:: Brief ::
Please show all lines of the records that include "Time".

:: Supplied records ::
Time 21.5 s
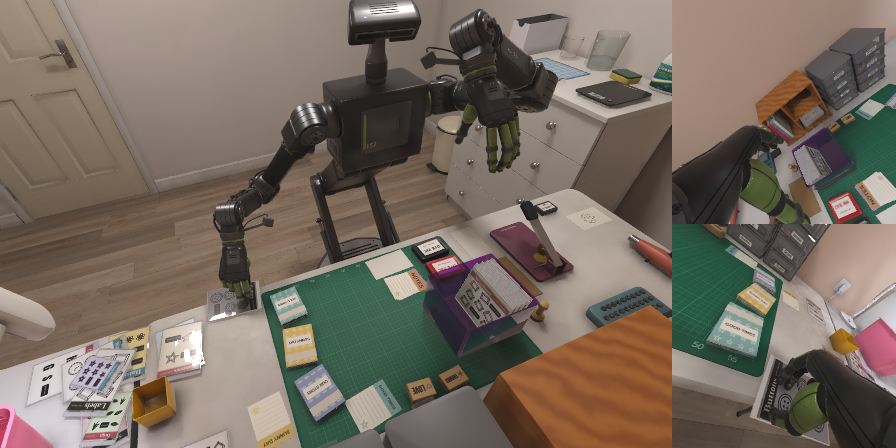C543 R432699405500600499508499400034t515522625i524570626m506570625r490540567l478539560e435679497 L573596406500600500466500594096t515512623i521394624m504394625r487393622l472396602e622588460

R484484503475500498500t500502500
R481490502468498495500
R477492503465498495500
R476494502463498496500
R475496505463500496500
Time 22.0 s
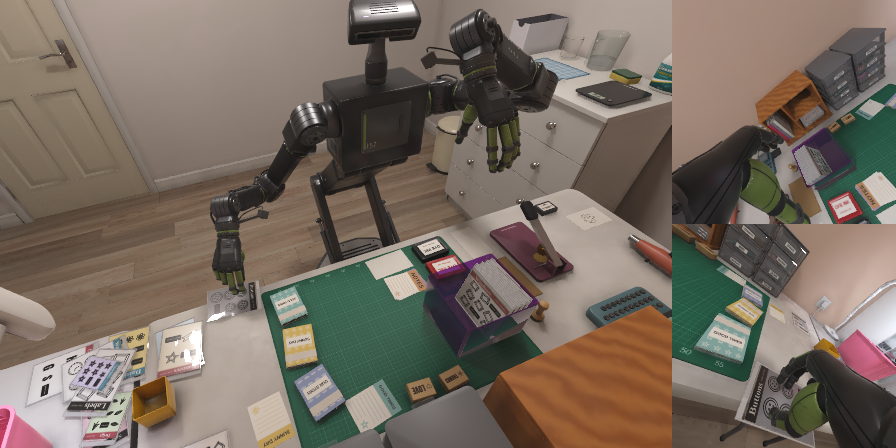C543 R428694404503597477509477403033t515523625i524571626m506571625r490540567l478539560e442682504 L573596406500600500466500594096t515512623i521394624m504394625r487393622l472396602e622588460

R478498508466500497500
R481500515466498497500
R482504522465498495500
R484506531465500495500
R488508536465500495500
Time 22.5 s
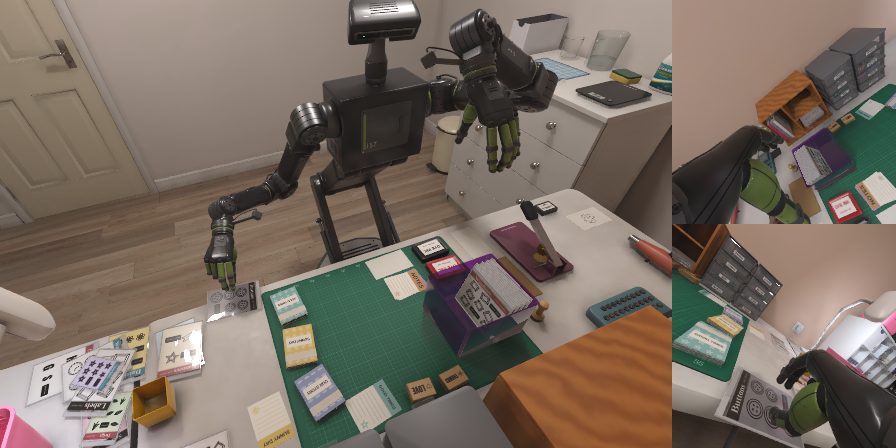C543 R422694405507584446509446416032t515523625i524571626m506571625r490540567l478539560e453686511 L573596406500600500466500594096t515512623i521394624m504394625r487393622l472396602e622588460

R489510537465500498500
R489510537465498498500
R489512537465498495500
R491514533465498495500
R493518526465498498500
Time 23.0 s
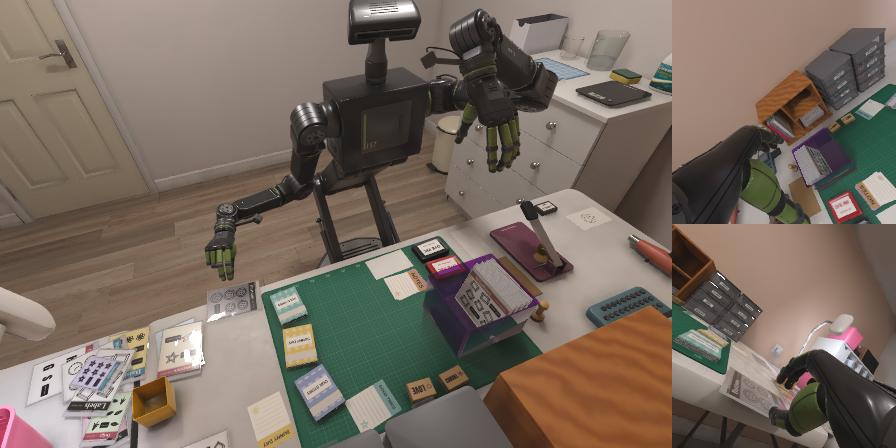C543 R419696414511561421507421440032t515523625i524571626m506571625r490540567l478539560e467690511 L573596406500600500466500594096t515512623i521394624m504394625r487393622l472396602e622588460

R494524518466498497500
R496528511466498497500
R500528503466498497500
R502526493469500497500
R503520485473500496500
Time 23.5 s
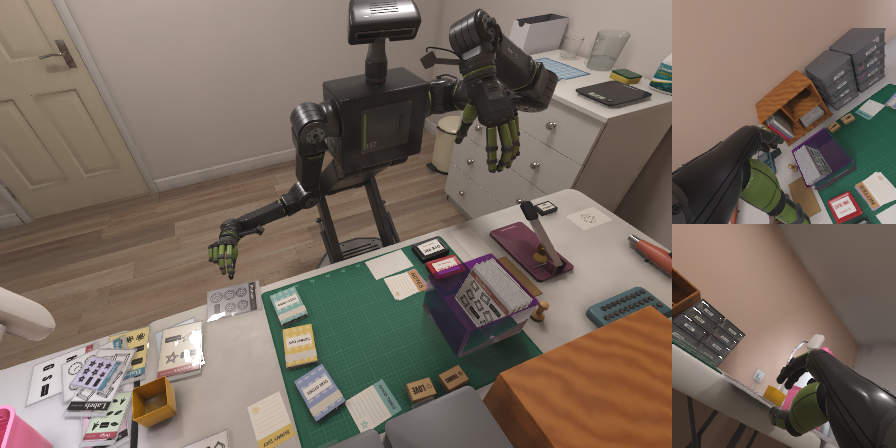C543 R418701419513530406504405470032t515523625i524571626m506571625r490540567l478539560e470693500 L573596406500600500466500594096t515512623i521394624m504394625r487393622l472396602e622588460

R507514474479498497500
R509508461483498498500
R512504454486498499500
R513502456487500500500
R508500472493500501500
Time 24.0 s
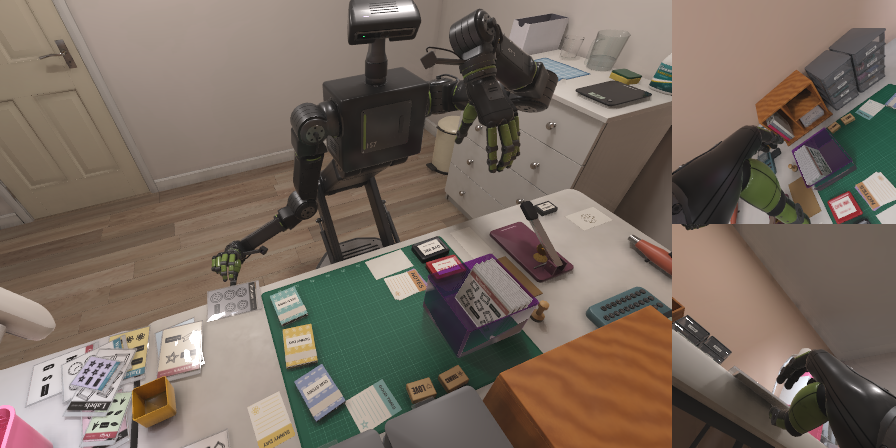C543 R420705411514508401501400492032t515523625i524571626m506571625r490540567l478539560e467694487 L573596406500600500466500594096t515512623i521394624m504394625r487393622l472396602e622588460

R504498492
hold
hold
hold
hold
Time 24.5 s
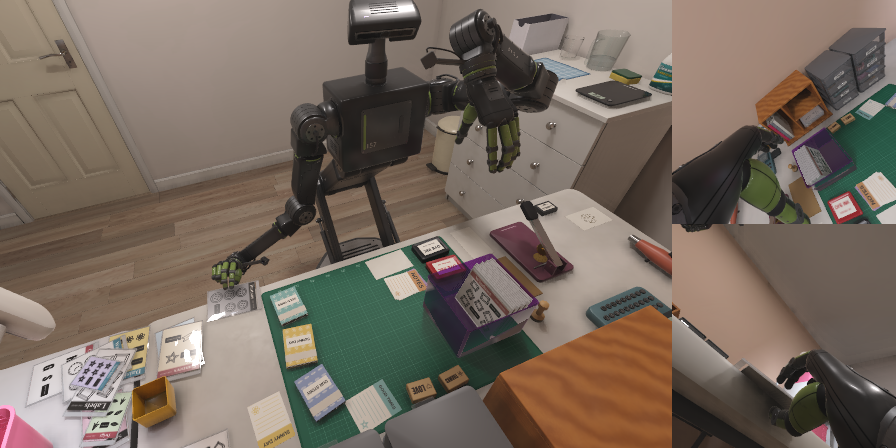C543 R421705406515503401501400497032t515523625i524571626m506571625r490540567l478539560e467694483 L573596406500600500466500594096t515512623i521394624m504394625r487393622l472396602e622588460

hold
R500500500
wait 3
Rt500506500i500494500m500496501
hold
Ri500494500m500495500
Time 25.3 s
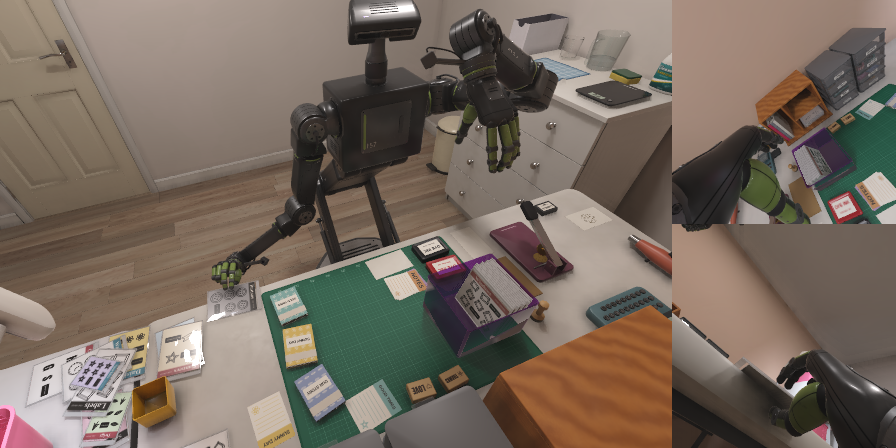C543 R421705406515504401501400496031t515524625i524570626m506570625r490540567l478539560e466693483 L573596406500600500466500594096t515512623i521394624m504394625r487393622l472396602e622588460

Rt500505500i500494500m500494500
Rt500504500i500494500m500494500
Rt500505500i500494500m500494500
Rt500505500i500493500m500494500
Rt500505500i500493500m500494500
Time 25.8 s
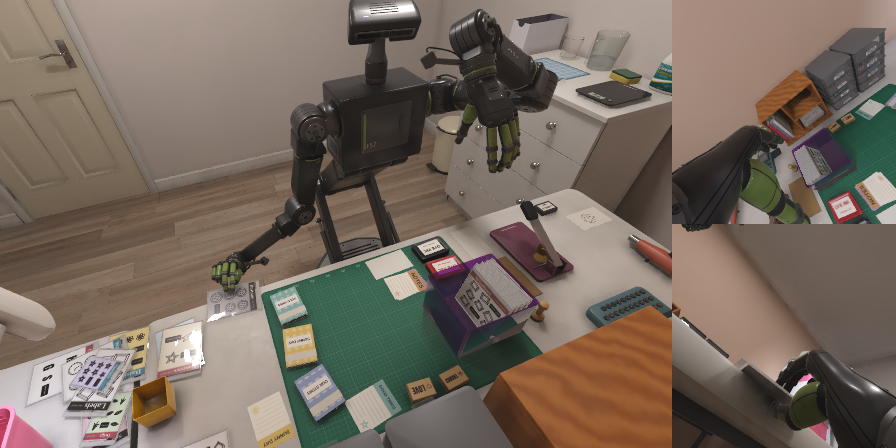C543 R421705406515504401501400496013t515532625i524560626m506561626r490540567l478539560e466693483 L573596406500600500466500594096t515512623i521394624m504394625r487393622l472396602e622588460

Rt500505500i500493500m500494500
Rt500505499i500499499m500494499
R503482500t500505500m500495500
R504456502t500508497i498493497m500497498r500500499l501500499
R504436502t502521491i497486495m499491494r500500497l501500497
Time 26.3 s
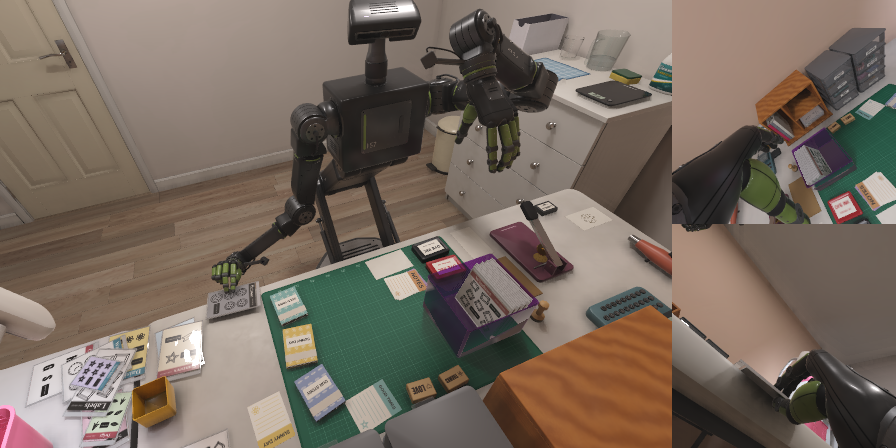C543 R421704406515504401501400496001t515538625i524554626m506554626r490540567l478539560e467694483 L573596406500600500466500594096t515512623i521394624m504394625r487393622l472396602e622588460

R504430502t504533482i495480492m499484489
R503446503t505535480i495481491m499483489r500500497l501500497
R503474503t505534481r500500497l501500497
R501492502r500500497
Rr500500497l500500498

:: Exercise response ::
Time 21.5 s
Time 22.0 s
Time 22.5 s
Time 23.0 s
Time 23.5 s
Time 24.0 s
Time 24.5 s
Time 25.3 s
Time 25.8 s
Time 26.3 s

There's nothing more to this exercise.